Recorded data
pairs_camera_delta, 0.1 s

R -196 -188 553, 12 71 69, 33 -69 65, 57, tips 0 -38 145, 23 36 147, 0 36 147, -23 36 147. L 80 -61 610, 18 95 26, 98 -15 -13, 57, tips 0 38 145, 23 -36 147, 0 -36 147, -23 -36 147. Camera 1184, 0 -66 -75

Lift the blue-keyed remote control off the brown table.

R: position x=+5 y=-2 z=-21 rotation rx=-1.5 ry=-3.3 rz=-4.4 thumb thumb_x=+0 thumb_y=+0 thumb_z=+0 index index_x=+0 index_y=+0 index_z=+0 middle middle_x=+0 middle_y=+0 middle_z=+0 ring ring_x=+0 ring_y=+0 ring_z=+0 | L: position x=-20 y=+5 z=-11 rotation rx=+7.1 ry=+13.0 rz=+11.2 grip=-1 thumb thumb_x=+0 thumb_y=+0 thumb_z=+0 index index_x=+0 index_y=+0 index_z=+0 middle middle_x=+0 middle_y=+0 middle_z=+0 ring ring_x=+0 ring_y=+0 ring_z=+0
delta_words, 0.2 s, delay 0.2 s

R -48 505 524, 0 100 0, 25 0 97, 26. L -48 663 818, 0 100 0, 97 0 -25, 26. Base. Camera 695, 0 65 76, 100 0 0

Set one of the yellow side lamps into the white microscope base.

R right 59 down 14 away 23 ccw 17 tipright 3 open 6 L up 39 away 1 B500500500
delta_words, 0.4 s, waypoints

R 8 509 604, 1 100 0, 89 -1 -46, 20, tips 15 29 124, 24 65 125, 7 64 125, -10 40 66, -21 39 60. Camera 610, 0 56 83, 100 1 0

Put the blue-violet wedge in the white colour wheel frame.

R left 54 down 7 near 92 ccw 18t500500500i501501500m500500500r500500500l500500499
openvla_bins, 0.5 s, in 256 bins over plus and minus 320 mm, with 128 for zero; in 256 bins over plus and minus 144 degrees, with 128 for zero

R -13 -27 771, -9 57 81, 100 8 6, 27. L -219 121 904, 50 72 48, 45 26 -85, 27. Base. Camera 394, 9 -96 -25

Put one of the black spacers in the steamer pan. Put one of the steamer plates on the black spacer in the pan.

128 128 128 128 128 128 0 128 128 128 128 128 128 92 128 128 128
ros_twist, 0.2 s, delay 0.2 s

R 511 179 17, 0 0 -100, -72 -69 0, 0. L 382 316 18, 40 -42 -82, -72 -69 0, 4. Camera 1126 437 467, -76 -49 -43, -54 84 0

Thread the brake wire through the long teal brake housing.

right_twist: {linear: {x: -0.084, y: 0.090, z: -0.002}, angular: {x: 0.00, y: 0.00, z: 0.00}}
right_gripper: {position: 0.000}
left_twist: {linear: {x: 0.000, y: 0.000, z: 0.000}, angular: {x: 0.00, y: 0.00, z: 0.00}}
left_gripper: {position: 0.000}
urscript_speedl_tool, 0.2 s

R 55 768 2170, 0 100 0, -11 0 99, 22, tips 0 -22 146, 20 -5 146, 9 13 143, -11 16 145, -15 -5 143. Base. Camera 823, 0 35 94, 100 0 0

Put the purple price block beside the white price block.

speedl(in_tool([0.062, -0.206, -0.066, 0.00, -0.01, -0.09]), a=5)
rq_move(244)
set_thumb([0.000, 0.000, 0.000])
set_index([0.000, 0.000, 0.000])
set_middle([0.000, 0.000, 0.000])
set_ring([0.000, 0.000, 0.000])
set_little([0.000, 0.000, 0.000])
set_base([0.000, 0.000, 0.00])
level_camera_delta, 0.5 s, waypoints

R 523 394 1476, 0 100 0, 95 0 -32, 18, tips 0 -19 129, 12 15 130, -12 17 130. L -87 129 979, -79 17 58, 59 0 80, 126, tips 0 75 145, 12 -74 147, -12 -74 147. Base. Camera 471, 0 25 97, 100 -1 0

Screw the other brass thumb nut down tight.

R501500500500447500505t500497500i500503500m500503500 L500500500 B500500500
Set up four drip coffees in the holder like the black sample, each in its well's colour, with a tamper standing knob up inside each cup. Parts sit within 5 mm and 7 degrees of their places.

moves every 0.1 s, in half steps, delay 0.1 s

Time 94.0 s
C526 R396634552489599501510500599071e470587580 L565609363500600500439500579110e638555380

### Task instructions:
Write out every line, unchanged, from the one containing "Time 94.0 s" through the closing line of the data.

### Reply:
Time 94.0 s
C526 R396634552489599501510500599071e470587580 L565609363500600500439500579110e638555380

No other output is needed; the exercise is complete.